1. The warranty period is 1 year and begins with the transfer of risk. The statute of limitations in the case of a delivery recourse according to §§ 478, 479 of the German Civil Code (BGB) remains unaffected. This does not apply to claims for damages due to defects. For claims for damages due to a defect, § 7 applies.
2. Claims for defects do not exist in the case of only an insignificant deviation of the goods from the agreed quality or in the case of only an insignificant impairment of usability.
3. In the event of a defect, we reserve the right to choose the type of supplementary performance.
4. Without prejudice to our further claims, the customer must, in the event of an unjustified complaint about a defect, compensate us for the costs of examining and—if requested—rectifying the defect.
1. Our liability for contractual breaches of duty and tort is limited to intent and gross negligence. This does not apply to injury to the customer's life, body, and health, claims due to the violation of cardinal obligations, i.e., obligations that arise from the nature of the contract and whose violation endangers the achievement of the contract's purpose, as well as the replacement of damage caused by delay (§ 286 BGB). In this respect, we are liable for every degree of fault. Insofar as the damage does not result from the violation of the customer's life, body, and health, we are only liable for the damage that typically arises.
2. The aforementioned exclusion of liability also applies to slightly negligent breaches of duty by our vicarious agents.
3. Insofar as liability for damages that are not based on the violation of the customer's life, body, and health is not excluded for slight negligence, such claims expire within one year, beginning with the creation of the claim or, in the case of claims for damages due to a defect, from the handover of the item.
4. Insofar as our liability for damages is excluded or limited, this also applies with regard to the personal liability for damages of our employees, workers, staff, representatives, and vicarious agents.

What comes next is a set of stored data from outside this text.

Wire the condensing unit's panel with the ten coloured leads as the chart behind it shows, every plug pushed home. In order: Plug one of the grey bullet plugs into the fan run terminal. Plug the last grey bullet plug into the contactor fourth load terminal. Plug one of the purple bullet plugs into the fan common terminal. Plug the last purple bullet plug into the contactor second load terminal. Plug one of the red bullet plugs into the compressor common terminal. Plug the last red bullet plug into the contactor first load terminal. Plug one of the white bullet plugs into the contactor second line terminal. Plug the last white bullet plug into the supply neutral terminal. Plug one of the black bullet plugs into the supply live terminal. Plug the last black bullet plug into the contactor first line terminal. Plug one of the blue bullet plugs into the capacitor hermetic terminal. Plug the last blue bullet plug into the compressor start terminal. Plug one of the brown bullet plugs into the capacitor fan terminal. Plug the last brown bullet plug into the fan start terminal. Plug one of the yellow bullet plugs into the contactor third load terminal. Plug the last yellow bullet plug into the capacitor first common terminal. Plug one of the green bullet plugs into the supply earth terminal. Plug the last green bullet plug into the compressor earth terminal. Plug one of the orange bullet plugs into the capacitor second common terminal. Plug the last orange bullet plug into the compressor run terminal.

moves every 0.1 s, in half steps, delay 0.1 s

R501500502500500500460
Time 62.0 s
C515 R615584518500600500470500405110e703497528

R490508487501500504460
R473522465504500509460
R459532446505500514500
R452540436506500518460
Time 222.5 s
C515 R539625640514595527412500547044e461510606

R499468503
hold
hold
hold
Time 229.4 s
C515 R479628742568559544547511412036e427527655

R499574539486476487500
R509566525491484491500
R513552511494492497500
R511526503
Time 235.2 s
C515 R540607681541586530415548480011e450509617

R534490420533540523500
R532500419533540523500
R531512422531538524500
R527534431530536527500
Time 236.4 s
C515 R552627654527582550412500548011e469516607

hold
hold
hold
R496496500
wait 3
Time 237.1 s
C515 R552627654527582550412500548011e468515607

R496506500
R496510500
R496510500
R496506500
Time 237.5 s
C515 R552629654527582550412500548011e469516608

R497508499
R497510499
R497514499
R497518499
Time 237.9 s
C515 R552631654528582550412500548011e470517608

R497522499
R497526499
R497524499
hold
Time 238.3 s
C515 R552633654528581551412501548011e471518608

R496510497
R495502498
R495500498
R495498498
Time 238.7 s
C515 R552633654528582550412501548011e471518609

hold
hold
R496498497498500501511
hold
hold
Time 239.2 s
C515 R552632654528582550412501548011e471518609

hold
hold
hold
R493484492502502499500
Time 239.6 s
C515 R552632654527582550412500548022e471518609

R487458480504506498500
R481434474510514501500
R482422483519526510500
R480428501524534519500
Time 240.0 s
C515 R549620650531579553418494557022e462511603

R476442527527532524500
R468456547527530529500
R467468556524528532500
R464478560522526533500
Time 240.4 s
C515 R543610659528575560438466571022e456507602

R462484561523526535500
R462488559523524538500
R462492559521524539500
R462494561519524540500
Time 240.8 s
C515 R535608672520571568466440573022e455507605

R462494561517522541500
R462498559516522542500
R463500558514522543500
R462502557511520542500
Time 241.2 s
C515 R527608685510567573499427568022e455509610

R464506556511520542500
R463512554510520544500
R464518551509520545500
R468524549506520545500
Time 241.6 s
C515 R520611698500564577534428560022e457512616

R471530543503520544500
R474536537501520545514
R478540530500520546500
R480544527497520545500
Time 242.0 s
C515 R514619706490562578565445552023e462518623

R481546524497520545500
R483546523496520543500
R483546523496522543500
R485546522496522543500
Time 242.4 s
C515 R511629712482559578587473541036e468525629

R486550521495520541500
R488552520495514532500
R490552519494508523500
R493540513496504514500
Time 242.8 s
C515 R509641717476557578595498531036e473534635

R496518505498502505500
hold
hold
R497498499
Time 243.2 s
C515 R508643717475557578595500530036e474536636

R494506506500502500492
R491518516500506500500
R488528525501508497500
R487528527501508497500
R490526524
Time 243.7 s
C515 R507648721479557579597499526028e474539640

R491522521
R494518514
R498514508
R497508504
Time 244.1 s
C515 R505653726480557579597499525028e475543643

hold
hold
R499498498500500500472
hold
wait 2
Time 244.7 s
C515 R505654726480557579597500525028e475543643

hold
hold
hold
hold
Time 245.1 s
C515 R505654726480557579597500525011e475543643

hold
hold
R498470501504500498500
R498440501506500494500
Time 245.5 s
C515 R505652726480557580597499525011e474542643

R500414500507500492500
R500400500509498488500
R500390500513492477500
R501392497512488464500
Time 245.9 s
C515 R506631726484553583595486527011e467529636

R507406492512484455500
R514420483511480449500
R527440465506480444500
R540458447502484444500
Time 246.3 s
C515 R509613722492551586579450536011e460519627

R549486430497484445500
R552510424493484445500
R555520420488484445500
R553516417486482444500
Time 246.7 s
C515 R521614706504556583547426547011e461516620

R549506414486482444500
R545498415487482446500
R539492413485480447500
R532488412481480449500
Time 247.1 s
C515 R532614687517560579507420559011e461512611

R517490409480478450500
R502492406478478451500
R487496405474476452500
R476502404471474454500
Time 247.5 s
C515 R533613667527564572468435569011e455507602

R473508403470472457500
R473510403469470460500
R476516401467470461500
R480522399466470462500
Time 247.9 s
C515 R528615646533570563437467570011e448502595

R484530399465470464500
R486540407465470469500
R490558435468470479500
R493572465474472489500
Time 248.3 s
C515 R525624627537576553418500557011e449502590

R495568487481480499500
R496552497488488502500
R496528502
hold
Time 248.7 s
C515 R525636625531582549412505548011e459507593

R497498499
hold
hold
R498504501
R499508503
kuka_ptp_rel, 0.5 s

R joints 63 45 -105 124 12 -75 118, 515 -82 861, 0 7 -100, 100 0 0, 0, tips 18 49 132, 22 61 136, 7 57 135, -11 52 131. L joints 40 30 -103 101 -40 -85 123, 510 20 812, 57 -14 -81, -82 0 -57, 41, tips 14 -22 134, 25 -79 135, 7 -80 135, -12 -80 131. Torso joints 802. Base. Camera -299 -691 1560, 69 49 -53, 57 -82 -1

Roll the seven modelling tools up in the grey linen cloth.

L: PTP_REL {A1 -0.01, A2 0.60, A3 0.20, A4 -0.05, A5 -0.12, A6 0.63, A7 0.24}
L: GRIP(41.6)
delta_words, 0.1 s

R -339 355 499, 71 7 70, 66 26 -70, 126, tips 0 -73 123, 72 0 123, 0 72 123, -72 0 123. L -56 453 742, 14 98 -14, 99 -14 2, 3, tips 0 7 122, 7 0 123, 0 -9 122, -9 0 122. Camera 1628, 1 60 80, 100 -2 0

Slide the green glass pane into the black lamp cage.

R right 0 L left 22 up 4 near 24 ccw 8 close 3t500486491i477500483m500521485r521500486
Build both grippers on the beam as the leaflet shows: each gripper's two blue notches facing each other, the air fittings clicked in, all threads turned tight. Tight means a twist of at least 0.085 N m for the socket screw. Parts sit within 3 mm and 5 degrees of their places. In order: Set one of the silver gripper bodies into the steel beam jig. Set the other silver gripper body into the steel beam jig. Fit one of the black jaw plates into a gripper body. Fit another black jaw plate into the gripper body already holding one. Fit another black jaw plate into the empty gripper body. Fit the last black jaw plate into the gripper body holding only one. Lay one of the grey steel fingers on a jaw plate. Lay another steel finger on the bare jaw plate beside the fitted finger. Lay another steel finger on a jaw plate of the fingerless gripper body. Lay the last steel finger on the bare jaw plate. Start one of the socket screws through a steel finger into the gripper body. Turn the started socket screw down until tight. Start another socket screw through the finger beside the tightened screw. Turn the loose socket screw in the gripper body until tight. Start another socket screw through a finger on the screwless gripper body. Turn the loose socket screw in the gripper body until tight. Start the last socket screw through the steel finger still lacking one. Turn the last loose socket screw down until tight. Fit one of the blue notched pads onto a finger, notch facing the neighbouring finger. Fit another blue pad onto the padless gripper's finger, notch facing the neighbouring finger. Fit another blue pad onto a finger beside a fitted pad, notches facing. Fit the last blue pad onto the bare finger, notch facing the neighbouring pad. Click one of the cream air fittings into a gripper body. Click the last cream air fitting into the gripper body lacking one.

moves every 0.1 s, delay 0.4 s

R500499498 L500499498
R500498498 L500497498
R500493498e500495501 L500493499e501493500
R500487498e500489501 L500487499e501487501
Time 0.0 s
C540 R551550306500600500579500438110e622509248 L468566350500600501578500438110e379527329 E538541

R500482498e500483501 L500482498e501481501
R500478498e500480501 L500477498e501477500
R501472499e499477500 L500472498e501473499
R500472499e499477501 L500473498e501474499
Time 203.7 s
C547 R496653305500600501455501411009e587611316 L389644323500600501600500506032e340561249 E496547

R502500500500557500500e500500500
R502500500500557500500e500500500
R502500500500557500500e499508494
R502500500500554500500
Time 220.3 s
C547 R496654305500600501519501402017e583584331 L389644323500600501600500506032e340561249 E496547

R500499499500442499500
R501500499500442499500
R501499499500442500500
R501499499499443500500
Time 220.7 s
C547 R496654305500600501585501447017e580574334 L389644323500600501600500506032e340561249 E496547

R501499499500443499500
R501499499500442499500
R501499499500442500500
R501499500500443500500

2. The customer may only pass on or make known to third parties the drawings, plans, illustrations, calculations, samples, data carriers with or without software, technical documents, and the know-how provided to them if we have given our prior written consent. We expressly reserve any copyrights.
2. We remain the owner of all industrial property rights to the products we supply and to the software provided to the customer.
3. Both contracting parties will treat all data, information, and documents that become known to them through the business relationship and that constitute business or trade secrets as confidential and will not make them accessible to any third party. This obligation applies during the entire term of this contract and after its termination. The contracting parties will impose corresponding obligations on their employees and agents.
1. Unless the contract states otherwise, the place of performance and payment is our registered office. The statutory regulations on the places of jurisdiction remain unaffected, unless something else arises from the special regulation in paragraph 3.
2. The law of the Federal Republic of Germany applies; the validity of the UN Convention on Contracts for the International Sale of Goods is excluded.
3. The exclusive place of jurisdiction for contracts with merchants, legal entities under public law, or special funds under public law is the court responsible for our registered office.
1. Verbal promises by our representatives or other auxiliary persons require our written confirmation.
2. Should a provision of these general terms and conditions be or become void, the validity of the remaining provisions will not be affected.